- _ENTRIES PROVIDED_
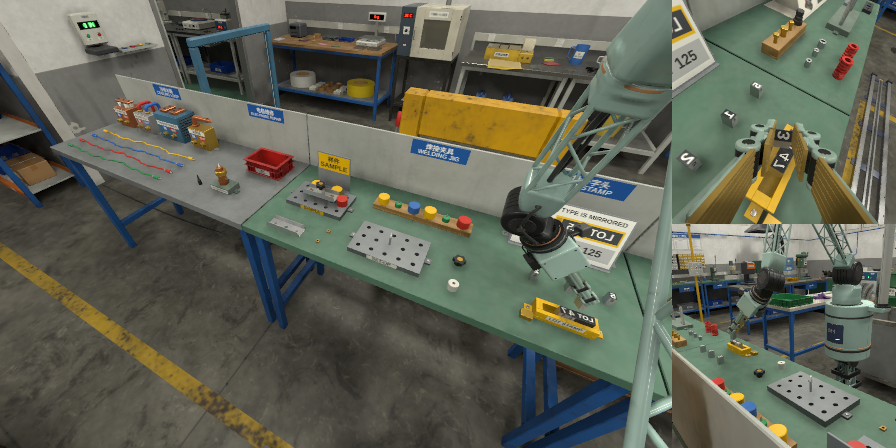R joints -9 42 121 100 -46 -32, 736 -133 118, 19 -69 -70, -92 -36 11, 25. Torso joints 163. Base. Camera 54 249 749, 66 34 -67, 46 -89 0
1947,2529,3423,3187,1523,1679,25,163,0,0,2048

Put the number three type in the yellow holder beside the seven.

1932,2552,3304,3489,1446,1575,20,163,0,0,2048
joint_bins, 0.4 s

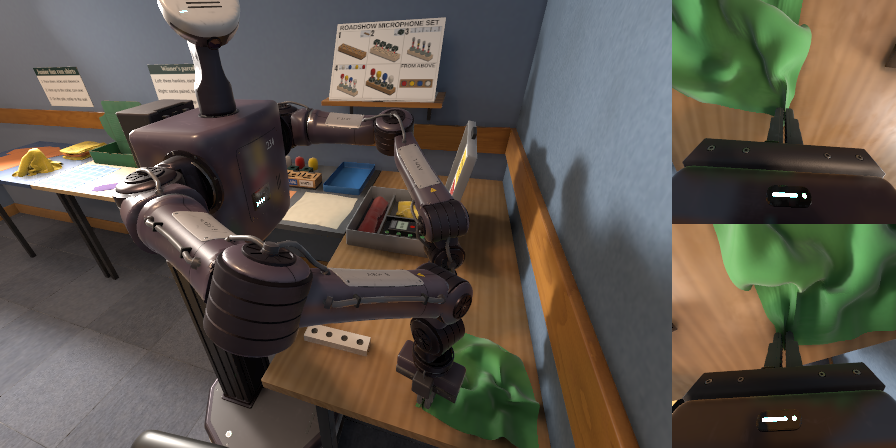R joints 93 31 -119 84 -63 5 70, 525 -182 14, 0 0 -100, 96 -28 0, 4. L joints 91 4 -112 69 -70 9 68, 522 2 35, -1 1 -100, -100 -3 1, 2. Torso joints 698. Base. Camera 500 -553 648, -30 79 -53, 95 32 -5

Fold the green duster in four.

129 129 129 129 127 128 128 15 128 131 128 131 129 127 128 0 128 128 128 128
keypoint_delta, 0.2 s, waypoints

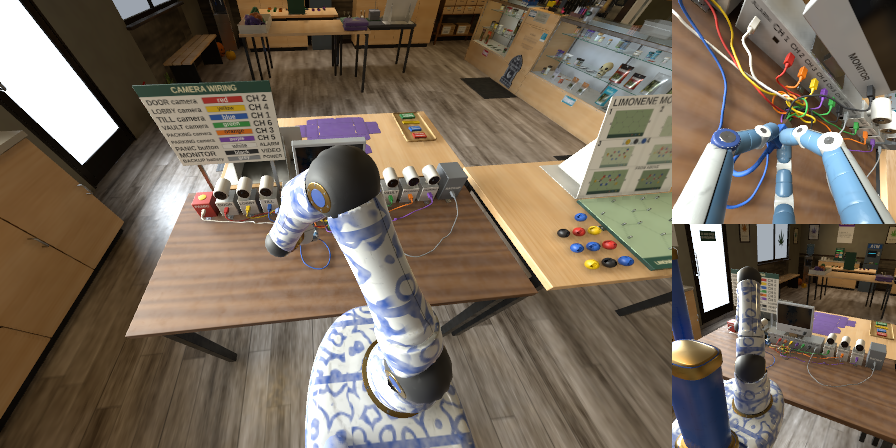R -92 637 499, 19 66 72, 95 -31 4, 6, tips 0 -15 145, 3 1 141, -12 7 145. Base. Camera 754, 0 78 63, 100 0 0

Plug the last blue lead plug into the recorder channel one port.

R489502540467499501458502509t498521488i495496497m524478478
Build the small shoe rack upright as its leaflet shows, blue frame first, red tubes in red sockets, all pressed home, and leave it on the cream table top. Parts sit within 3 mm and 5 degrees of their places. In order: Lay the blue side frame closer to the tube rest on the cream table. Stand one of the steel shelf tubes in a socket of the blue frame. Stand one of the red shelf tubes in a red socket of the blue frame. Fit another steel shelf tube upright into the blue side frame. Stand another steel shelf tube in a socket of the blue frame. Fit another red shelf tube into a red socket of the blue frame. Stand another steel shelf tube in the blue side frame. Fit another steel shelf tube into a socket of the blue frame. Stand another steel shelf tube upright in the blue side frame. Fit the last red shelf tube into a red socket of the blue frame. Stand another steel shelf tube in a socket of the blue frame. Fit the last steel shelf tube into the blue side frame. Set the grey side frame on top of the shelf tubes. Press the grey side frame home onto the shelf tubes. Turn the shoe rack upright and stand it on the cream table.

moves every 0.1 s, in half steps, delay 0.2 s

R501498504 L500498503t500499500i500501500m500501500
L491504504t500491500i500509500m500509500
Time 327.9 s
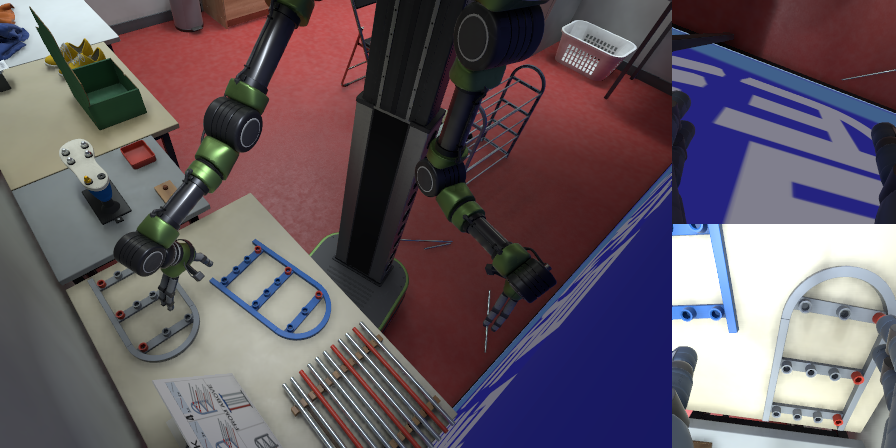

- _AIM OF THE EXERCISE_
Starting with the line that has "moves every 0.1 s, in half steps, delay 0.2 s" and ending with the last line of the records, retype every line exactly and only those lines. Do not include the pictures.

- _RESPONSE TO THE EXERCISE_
moves every 0.1 s, in half steps, delay 0.2 s

R501498504 L500498503t500499500i500501500m500501500
L491504504t500491500i500509500m500509500
Time 327.9 s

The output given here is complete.